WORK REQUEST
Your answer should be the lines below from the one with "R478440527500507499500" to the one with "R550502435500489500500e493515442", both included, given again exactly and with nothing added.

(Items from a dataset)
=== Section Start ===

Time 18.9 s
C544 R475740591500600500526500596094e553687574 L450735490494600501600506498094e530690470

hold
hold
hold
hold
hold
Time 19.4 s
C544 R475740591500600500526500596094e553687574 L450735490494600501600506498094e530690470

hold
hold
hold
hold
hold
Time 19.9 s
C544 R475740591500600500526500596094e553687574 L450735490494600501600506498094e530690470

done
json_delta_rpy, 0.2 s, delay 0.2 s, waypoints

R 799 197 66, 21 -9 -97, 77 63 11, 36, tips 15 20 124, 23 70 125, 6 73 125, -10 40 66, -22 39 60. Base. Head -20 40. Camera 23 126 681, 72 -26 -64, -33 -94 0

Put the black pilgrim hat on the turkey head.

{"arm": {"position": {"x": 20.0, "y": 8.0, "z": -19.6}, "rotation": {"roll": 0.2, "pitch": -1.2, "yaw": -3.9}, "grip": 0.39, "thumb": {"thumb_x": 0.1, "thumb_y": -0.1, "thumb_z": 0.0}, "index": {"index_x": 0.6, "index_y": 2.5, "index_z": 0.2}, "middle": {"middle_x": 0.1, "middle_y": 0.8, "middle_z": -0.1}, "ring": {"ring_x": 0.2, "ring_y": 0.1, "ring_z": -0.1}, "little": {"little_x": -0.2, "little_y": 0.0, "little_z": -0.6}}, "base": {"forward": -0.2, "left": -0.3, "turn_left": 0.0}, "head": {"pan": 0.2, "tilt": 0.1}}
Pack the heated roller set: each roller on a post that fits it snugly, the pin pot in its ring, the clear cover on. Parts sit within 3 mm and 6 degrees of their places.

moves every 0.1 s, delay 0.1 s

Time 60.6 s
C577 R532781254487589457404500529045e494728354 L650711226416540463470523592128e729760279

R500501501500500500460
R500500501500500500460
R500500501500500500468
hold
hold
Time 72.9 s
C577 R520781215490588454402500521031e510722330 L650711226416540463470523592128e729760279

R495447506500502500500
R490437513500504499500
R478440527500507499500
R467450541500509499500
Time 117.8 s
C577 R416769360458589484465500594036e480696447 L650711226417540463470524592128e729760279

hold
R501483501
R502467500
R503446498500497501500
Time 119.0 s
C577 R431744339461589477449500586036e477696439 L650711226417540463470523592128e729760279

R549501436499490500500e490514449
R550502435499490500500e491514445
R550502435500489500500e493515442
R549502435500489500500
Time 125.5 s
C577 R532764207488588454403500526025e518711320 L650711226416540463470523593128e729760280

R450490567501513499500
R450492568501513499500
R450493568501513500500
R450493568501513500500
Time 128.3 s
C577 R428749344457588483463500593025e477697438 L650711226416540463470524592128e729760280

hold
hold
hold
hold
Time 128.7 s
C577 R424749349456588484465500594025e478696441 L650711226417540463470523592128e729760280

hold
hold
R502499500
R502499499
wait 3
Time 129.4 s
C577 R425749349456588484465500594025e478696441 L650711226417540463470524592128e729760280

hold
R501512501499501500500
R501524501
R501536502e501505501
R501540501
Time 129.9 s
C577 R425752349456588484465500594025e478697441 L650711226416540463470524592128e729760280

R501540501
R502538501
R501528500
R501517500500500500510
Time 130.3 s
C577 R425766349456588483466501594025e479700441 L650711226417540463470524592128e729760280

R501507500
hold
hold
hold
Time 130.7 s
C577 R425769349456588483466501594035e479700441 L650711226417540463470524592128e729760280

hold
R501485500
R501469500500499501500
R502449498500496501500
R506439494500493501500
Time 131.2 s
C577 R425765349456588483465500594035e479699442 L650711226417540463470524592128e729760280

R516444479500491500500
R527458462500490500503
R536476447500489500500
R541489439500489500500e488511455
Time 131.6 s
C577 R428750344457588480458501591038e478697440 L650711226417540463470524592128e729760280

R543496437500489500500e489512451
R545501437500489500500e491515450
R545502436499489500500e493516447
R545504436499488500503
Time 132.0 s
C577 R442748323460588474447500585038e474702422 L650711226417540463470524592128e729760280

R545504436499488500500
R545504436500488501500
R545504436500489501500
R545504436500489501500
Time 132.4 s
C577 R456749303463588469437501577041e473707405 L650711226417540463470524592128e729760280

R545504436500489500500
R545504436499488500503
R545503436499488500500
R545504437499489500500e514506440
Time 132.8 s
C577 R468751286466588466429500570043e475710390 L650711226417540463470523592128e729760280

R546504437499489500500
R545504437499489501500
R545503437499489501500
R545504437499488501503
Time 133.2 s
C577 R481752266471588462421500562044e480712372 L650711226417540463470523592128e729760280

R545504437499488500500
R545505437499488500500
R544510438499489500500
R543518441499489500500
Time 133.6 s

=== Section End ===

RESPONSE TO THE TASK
R478440527500507499500
R467450541500509499500
Time 117.8 s
C577 R416769360458589484465500594036e480696447 L650711226417540463470524592128e729760279

hold
R501483501
R502467500
R503446498500497501500
Time 119.0 s
C577 R431744339461589477449500586036e477696439 L650711226417540463470523592128e729760279

R549501436499490500500e490514449
R550502435499490500500e491514445
R550502435500489500500e493515442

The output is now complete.